Boog: Oh yeah, ya'll did crazy that night. Everybody rocked.
Lyric: I like doing female shows, 'cause I do a lot of shows where I'm always that one token chick on the show. So I don't dislike it because I feel like we're dope. I mean, you see all-male shows, why not do an all-female show?
Boog: But it'll be so many people that focus on somebody's vagina it's like if you can stop focusing on that and just — you always wanna talk about "Oh yeah, I'm dope. I wanna be considered a dope MC because I'm a dope MC." And it's like, well, you don't wanna rock with everybody. Integrate yourself. If you wanna be considered an MC, you rock wherever they tell you to rock. And you rock that shit. And you let muthafuckas know. Not just because, "Oh yeah, I'm a girl and I'm about to be on the mic. And I like to shake my booty." Shake ya ass, cause I like shakin' my ass. So it's not about not being a woman and doing what you do. It's about you don't have to knock somebody out with that shit. We know. We see you clearly on the stage, you're a woman. So, rock the fucking show.
That's the only thing I don't like, when [sisters] try to downplay the brothers and shit. I like men being at my shows.
Sa-Roc: They buy CDs.
Boog: They buy CDs, they buy drinks, they buy T-shirts. Invite everybody, is what I'm saying.
Dia: What are some of the topics that you all feel are necessary to rap about in these times?
Khalilah: This wicked ass capitalist system.
staHHr: Nationality and birth rights.
Sa-Roc: For me, elevation, in all senses of the word, is important. In hip-hop — of course, I'm not trying to pigeonhole or make a general statement — but a lot of times we're dealing with some real base stuff. So in order for my growth, I speak about a lot of metaphysical concepts, ways to elevate yourself spiritually. 'Cause I think now is the time. We're being bogged down by so much negativity, so many distractions that keep us from rising to our higher selves. So that's one of the main themes in anything that I write.
Lyric: It's always dope when you have your perspective, when you have your story, because nobody's gonna have a Lyric Jones story. Nobody's gonna have any of these ladies' stories. So that's what sells records, storytelling. And actually being able to connect with your audience, connect with your fan base.
Boog: And I think that's where that vulnerability comes through, like I think people are so caught up in the image that they are trying to portray that they don't allow themselves to be human. That's the most important thing. I'm not listening to your music if I can't connect with you on a human level.
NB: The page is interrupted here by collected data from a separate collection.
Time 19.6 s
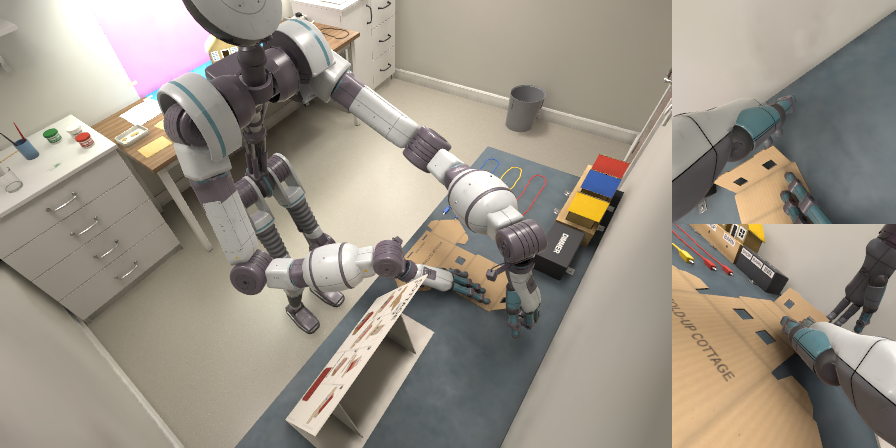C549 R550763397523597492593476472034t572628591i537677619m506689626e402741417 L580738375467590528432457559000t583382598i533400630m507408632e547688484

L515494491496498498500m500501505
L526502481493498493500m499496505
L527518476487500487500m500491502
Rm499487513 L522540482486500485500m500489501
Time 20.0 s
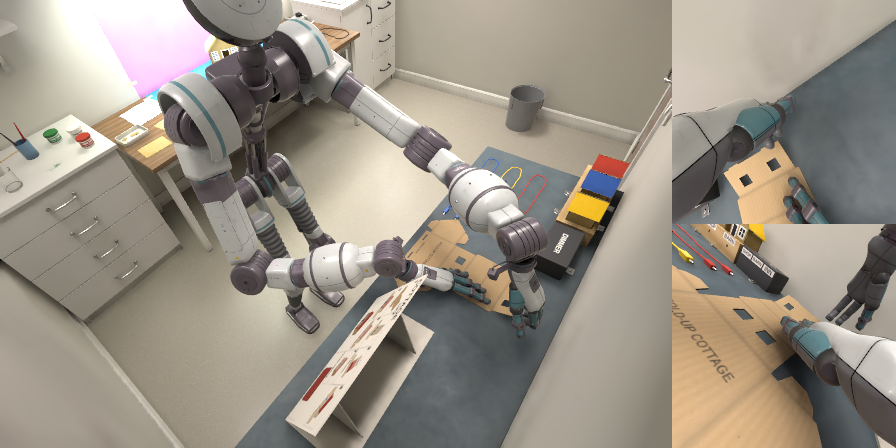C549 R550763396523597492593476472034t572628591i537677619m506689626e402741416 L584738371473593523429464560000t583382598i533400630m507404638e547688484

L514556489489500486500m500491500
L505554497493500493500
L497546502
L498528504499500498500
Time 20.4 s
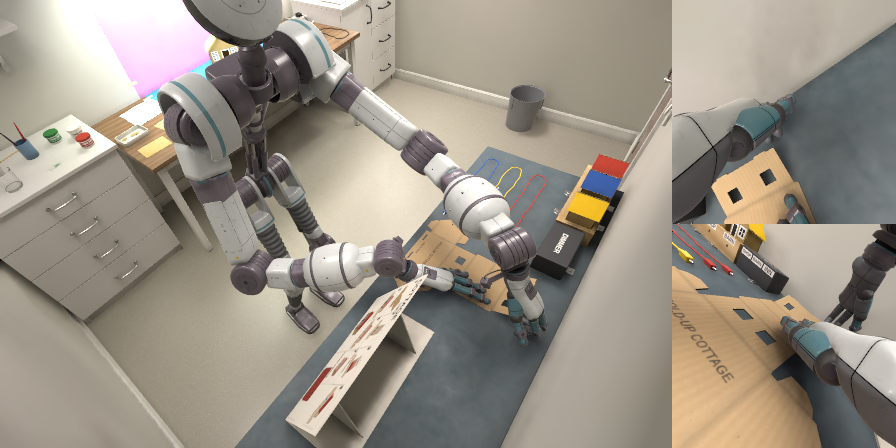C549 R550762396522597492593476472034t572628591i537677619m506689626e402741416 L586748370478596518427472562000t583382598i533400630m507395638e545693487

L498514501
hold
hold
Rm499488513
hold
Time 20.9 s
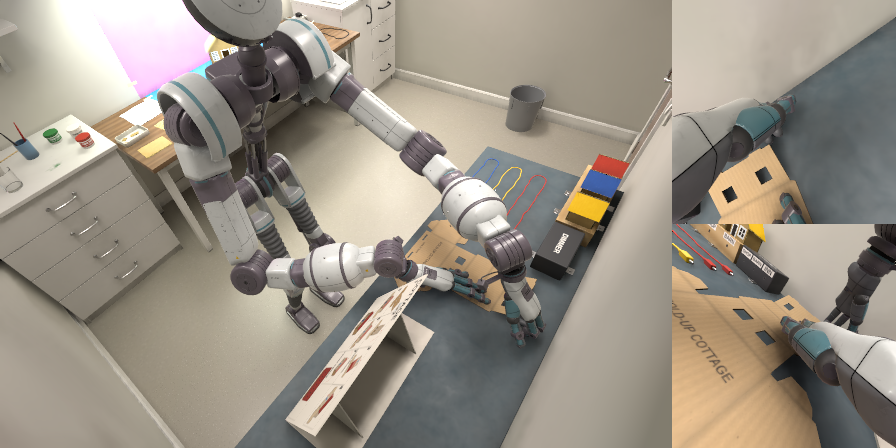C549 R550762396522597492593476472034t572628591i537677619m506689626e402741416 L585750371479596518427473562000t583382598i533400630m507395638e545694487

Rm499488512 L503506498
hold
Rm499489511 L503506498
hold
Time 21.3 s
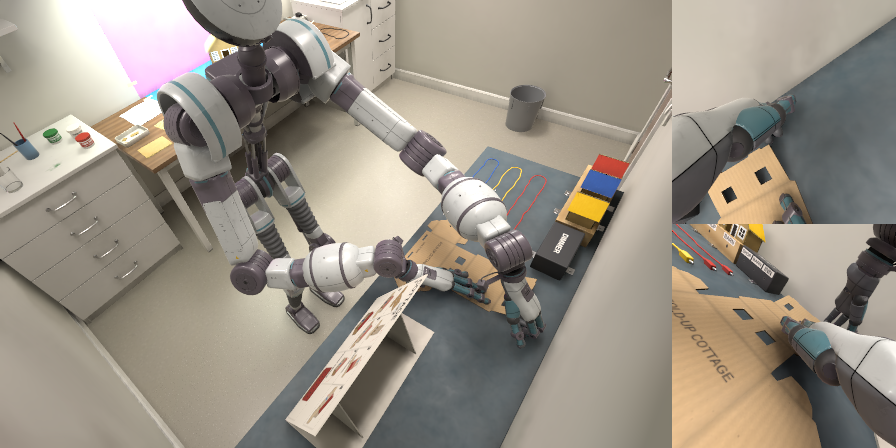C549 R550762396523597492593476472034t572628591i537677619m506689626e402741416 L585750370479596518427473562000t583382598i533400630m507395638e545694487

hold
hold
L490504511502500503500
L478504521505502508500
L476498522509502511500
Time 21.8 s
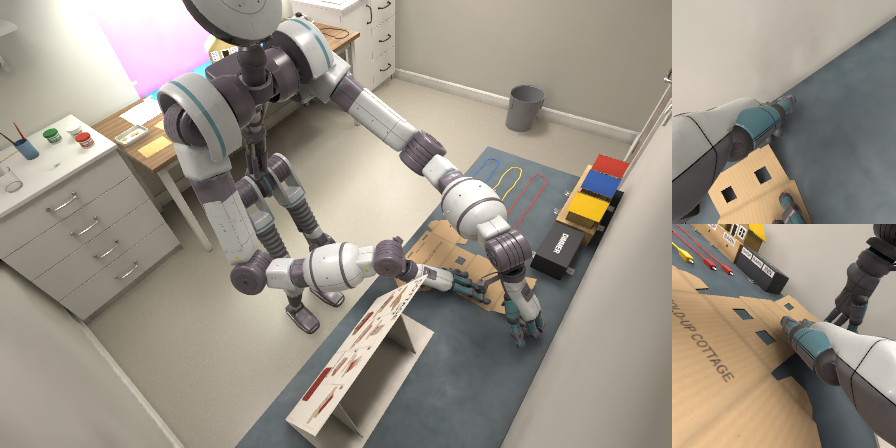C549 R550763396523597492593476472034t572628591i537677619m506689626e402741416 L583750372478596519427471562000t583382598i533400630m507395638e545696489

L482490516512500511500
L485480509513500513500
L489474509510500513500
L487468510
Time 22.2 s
Even if you're talking about 'Drop it like it's hot.' Sometimes with my boo I wanna drop it like its hot, you know what I'm saying.
Boog: You gotta be honest, let yourself be vulnerable. You're a person first, you're not an image. You're not some inanimate object talking about, "I'm a rapper." And if you are, then you're a rapper. We here are MCs. And I think that's the thing that's different — because these women are women. I don't ever look at them and [think] that's not a woman walking there, that's not a person walking there. That's not a spirit that I can connect to. I know I've cried on many of these women's shoulders. I have feelings; I am a person. And I can relate to it on any level as long as it's honest.
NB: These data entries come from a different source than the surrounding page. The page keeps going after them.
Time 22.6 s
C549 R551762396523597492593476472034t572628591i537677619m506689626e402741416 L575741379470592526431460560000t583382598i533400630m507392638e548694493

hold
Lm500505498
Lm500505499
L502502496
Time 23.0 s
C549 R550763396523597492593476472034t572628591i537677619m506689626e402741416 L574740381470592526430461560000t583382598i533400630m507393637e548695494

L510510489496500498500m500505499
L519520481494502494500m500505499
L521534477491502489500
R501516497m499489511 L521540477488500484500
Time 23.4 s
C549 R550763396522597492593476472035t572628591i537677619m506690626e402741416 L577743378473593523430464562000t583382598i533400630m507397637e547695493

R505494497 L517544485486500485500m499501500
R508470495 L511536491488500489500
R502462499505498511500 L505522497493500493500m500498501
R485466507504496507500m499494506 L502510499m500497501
Khalilah: But there are some folks playing characters. When you're trying to market a product, then you're gonna see these characters and caricatures. And the product is: "I'm a rapper." "This is what my image is." "I'm trying to sell this many units." Then you're a product. You're no different than anything. You're a brand. You ain't shit. But if you're an MC, it's not necessarily about the product — it is about the product, but —
Boog: It's some commodities exchanged.
Khalilah: But it's gotta be balanced. For me I have an image, right. And when people think Khalilah Ali, I want them to think certain things about me, and my music needs to reflect that. That's just defining who you are and where you fit, right? But when it gets down to [the point] where it ends and begins at the brand, and you start pulling back, and stripping, and taking off your wigs and your shiny shit, then you're nothing — you're not even a good rapper.
Adrift: But we're indie, so we can do whatever we want.